In genealogy we deal with a large number of documents, normally referred to as "sources". This is where we find the data that drives our research and good genealogists will be careful to study their sources to determine the veracity and accuracy of the data contained in them. Most genealogy software treats an entry in an online database (say, Ancestry, FamilySearch, The Genealogist, etc) as a single source and as a result you can end up with a large number of "sources" that really refer back to the original document. If you use multiple sites, you can end up with the same data, from the same original document being treated as five or six distinct sources which can tend to skew the results when you are trying to decide what the "correct" data should be for a particular fact. Then you have the added wrinkle of copies of original documents, such as the Bishop's Transcripts of original parish registers.

Take for example the Stretford, St Matthew parish registers. These parish registers are (mostly) digitised and images are available on many of the major online databases. The registers have also been transcribed, several times, and indexes are also widely available. In some cases, there are two or three separate transcriptions on FamilySearch (without images) and one or two transcriptions of the corresponding Bishops Transcripts on FamilySearch as well. This means when searching for the baptism of a particular person, you can return up to five different records on FamilySearch. The major databases, such as Ancestry, have (with permission) copied some of FamilySearch's indexes of these registers as well as conducting their own digitisation and transcription programs. The net result is now there are potentially 10-12 records for the one event on just two sites, all originating from two actual documents, one being a copy of the other. I you had 10-12 pieces of evidence supporting a fact, you might think that the fact was sound and your work was done, but is it really?

All these "sources" derive from one original document, being the parish register. The Bishops Transcript is simply the first copy of this document, then the information has been transcribed multiple times from photos/scans of these two physical documents. At most you have two source documents, but really there is only one true source.

What if software treated all these transcriptions and indexes as versions of the one original? When you look at how many supporting sources you have for a fact the software would tell you that you have one (or two) sources and 10-12 transcriptions.

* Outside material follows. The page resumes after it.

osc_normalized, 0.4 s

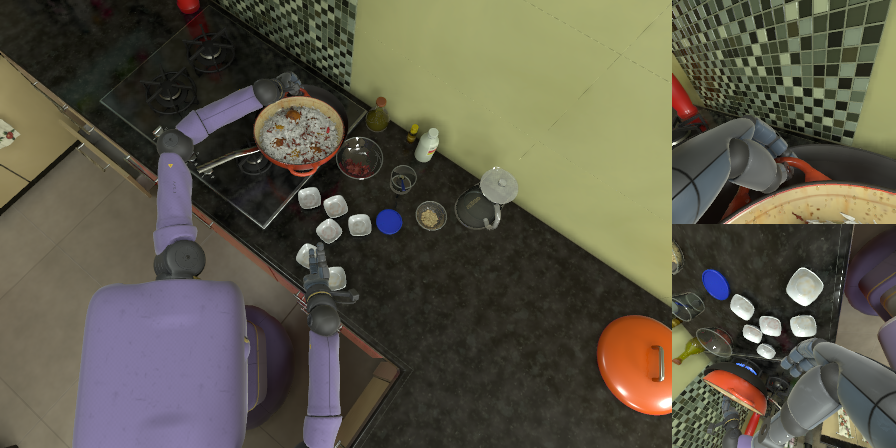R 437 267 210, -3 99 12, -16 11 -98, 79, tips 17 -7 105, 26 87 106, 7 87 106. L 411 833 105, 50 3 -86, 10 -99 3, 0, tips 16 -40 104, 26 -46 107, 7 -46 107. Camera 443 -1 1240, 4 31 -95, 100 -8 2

If the transcriptions vary (and they often do) the software could present all the variations and allow you to choose a preferred version - all the different transcriptions are doing is revising consensus on the transcription of the one source document.When determining the correct details for a fact (say date of birth or place of residence) truly distinct sources can then be presented without the "fog" of multiple transcriptions allowing the user to have more confidence that they have correctly interpreted the data.

That's one of the things I am trying to do with my own software. I want to move to a more source-centric process but take it a step or two further than other source-centric software. The data structures are slowly coalescing, but it hasn't been easy. I need to be able to link multiple transcriptions to original documents and multiple data repositories (database providers, archives, libraries, etc) and then try to distill the facts from the cloud of transcribed versions. I think I am close to understanding where I want to get to with all this, if only I had the time to maple meant it all. ;^)

Tuesday, 3 November 2015

Back to it!

Due to a number of factors (family drama, health issues, etc) I had to put aside development of my genealogy log tool. Things have (mostly) settled down now, so I guess it is time to dust off the codebase and get cracking again.

First task off the rank - perform a code and technology review: have I chosen the right tools/platform for the genealogy log? I originally opted for a web-based tool, but would it be better to create a native iOS/Android app, with an optional web-based data store? This is a question I flip-flopped on for a while before I started and it is one I think I should revisit before I restart my development efforts. One of the key questions is whether or not users will have internet connections where they want to use the apps.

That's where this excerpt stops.